The topic you are going to hear more about in future blogs is related to Security & Trust. SAP Research was coordinating a European Specific Targeted Research Project MOSQUITO (Workers' Secure Business Applications in Ubiquitous Environments.). Focus was on the development of easy-to-use security framework for collaborative business applications in mobile and ubiquitous computing environments. The main outcome of our collaboration with SAP's Industry Business Unit for Healthcare led by Dr. Annett Laube was a demonstrator showing research results, like context-aware access control, pervasive workflow and the CryptoTerminal mobile applications in the context of the SAP Collaborative Health Network. Watch the video of this demonstrator here. Annett will write in one of the following blogs about the integration of a Wireless Sensor Network into the Collaborative Health Network (Regional Patient Index, Healthcare Professional Index, Security Services).

 

One of the Research Fields SAP Research is engaging in is called Technologies for Emerging Economies which at first seems a little strange for a multinational.
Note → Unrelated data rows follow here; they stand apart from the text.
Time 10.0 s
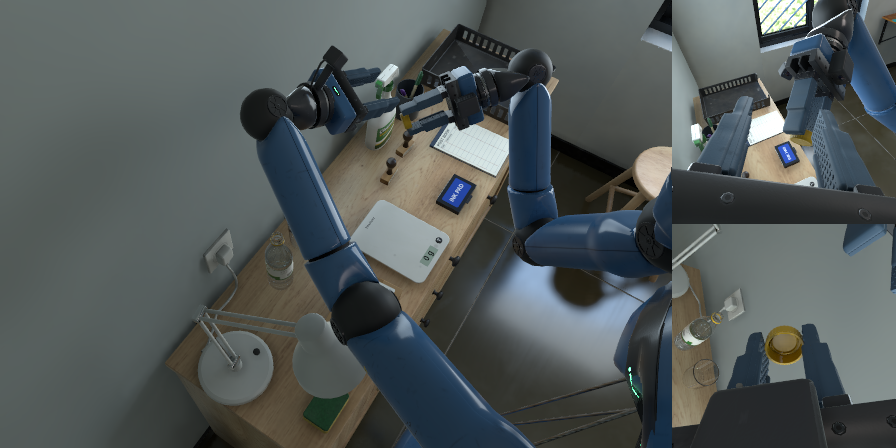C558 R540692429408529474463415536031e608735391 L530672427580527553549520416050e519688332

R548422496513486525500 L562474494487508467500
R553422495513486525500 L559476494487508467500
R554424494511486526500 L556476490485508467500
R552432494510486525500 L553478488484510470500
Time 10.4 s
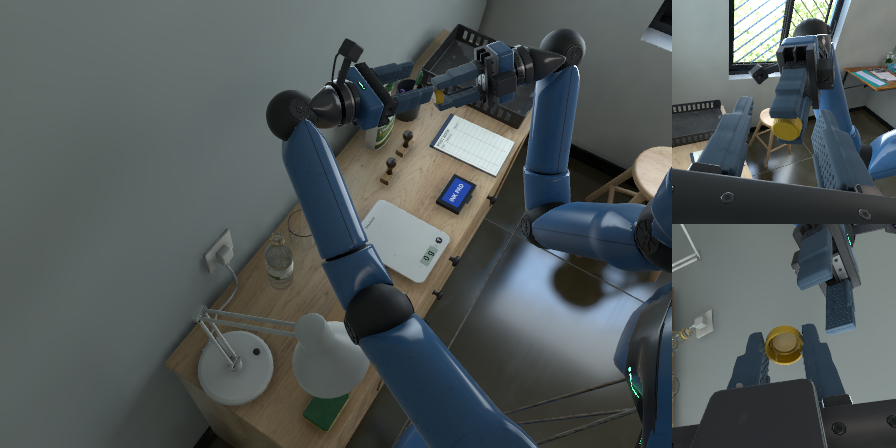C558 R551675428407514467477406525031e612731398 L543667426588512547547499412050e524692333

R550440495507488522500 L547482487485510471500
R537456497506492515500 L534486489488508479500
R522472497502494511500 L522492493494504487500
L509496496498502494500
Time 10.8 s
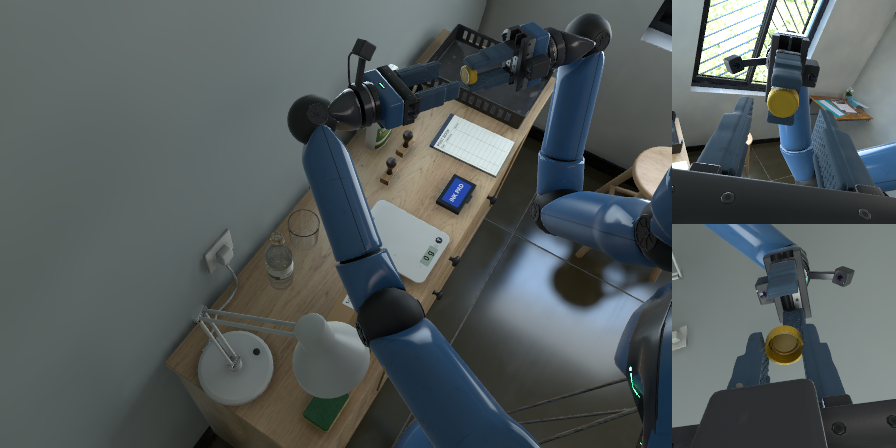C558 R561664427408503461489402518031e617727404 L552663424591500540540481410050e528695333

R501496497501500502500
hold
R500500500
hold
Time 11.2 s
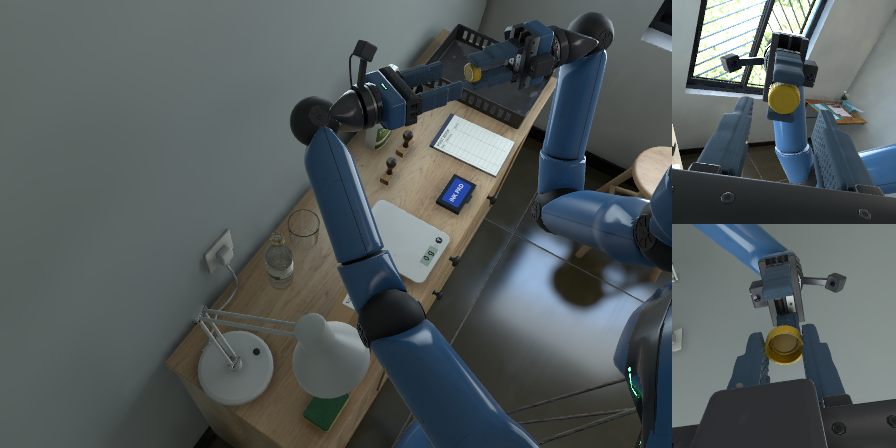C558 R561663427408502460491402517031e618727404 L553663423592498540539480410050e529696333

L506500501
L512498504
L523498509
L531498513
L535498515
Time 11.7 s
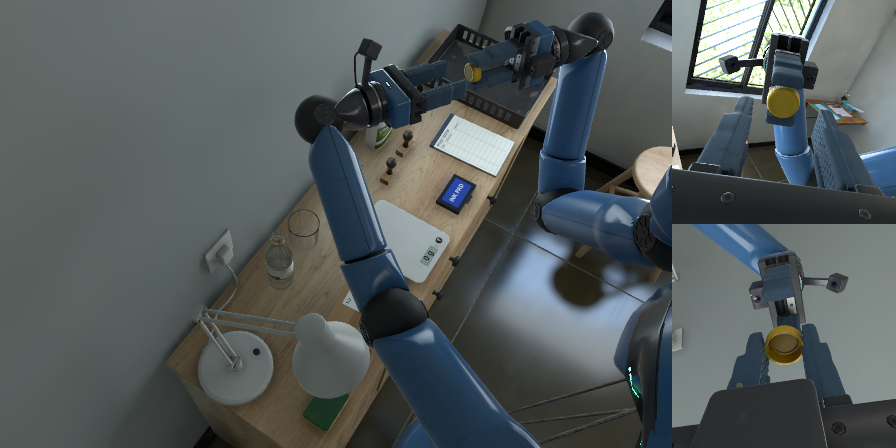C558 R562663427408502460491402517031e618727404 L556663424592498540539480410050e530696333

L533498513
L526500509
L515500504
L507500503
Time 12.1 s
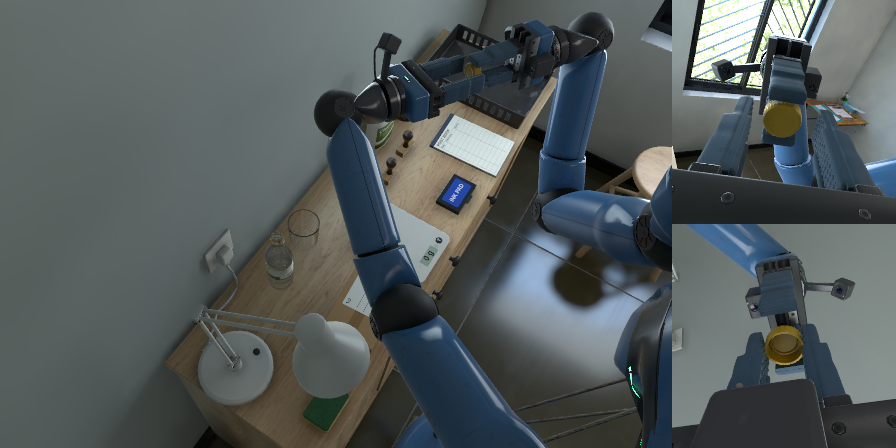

However, we have decided to better understand and learn from what is happening in emerging economies in order to roll out eLearning and Healthcare concepts to rural areas. The approach is not only to focus on one country but develop blueprints that can be rolled out to other emerging economies and even help streamlining highly engineered products in industrial countries. Two projects in the healthcare space that we are conducting in Pretoria / South Africa are HeaDMan and PaTHS. HeaDMan deals with Health Data Management on Demographic Surveillance Sites (collaboration with NGO In-Depth). This fascinating research has the goal to develop a common transparent Demographic Surveillance Site data model and data warehouse, which will provide regulated and user-friendly access to identified DSS data. PaTHS focuses more at the healthcare professional aiming at developing a user-friendly patient health software solution for managing chronic diseases to improve the quality and efficacy of primary healthcare system in rural communities. Both projects are conducted with local partners and are planned to come up with blueprints for other emerging economies, e.g. the so-called BRIC countries.

 

Another project SAP Research could leverage for healthcare is WearIT@Work the world largest project in wearable computing. At a hospital in Austria the project team implemented a prototype that enables a doctor to conduct a ward round completely hands free. The SAP TV video was shown at the annual shareholder meeting and achieved high visibility.

 

More recently, SAP has set up the Industry Thought Leadership initiative for all its industry business units accelerating the speed with which SAP is driving industry innovation. Industry Thought Leadership for Healthcare has come up with the concept of a Health Information Broker that guarantees a continuum along the Healthcare chain in order to provide optimal services to the patient who is the centre of the system. This being a vision SAP Research currently works on various programs that aim at making the vision of the Internet of Services that enables a Service Ecosystem such as a healthcare ecosystem a reality. THESEUS with the aim of building an Internet-based knowledge infrastructure is the most prominent example with visibility up to Henning Kagermann and chancellor Merkel in Germany.

 

SAP demonstrates thought leadership in outlining a clear vision of where we are going. This is without doubt still a long way to go but together we seem to be on the right road.